Second, they added an upgrade gate to ct so CI installs the chart, then upgrades over it before tearing down:

# ct.yaml
upgrade: true

ct install --upgrade deploys the chart’s previous released version first, then upgrades to the PR’s version, catching exactly the immutable-field class of break that a from-scratch install hides. The lesson: green local renders prove a chart installs; only an upgrade-over-previous test proves it upgrades.

Verify

Run these against a chart before you trust it:

# 1. Schema + lint pass cleanly, strictly
helm lint ./myapp --strict

# 2. Templates render with defaults AND with a real prod values file
helm template myapp ./myapp -f prod-values.yaml > /tmp/rendered.yaml
test -s /tmp/rendered.yaml && echo "rendered OK"

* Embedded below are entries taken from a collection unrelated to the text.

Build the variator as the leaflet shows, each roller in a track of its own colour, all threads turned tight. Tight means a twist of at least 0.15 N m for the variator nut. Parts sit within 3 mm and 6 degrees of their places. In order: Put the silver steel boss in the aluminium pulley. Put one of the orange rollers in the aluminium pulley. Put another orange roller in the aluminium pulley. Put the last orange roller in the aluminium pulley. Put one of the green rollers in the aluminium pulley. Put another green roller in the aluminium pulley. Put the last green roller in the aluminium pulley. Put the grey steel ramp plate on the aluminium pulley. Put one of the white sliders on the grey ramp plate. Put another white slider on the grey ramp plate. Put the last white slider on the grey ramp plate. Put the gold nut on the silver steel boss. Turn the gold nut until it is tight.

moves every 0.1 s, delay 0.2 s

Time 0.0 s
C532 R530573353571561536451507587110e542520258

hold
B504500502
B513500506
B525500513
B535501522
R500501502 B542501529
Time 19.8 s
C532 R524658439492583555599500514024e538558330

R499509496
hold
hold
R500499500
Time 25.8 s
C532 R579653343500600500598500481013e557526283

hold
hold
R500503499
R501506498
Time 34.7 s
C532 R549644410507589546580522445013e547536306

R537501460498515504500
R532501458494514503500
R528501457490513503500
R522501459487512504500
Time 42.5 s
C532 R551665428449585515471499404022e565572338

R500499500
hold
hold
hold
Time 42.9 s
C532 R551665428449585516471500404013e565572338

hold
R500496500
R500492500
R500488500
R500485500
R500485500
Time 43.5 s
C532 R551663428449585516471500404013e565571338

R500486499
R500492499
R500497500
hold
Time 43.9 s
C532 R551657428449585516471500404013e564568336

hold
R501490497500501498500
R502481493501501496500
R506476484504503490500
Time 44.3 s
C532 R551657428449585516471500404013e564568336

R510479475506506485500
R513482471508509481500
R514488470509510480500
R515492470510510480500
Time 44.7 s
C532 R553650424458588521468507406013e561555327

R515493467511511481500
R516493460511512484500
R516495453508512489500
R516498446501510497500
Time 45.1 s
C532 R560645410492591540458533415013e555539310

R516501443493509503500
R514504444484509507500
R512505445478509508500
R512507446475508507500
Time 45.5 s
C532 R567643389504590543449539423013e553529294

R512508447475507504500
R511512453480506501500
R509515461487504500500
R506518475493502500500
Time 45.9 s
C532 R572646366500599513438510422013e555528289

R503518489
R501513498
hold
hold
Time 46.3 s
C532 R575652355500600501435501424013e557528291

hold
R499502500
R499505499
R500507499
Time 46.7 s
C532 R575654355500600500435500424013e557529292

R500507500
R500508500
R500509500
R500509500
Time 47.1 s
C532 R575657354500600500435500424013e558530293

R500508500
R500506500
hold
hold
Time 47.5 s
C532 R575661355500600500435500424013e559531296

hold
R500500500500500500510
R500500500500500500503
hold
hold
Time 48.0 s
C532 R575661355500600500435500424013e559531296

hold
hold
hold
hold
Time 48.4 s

# 3. Bad input is rejected by the schema (expect a non-zero exit)
helm template myapp ./myapp --set replicaCount=0 ; echo "exit=$?"

# 4. Unit snapshots pass
helm unittest ./myapp

# 5. The rendered output is valid against the live API (dry run)
helm install myapp ./myapp --dry-run=server -f prod-values.yaml

--dry-run=server is meaningfully stronger than the default client dry run: it sends the manifests to the API server for validation (including admission), catching errors a purely local render misses.

Checklist

• Every value read by a template is present and documented in values.yaml
• values.schema.json covers required keys, types, and enums
• Name and label helpers live in _helpers.tpl and trunc to 63 chars
• Cross-field rules enforced with required / fail, not left to the schema
• Chart.lock is committed and dependencies use pinned versions
• helm lint --strict and helm unittest run on every PR
• ct install deploys each changed chart into a kind cluster in CI
• Charts are signed (PGP provenance and/or cosign) before push to OCI
• Production upgrades use helm diff then --atomic --timeout
• CRD updates are applied deliberately, never assumed from crds/

Pitfalls

• Treating global as a convenience. Every global is an implicit contract with every subchart; add them sparingly and document them.
• Forgetting hooks are untracked. Without a hook-delete-policy you accumulate orphaned Jobs; without --atomic a failed hook leaves the release inconsistent.
• Assuming crds/ upgrades CRDs. It does not. Plan CRD versioning as a first-class, manual operation.
• additionalProperties: false everywhere. Strictness is great at leaves you own and painful on blocks meant to pass through to a subchart — apply it with intent.
• Skipping the server dry run. A chart that renders locally can still be rejected by admission controllers; --dry-run=server is your last cheap gate before a real install.

Next step: pull your label, selector, and image helpers into a type: library chart, version it, and publish it to your OCI registry. Once every service chart depends on the same library, fixing a labeling bug is one release instead of twenty pull requests.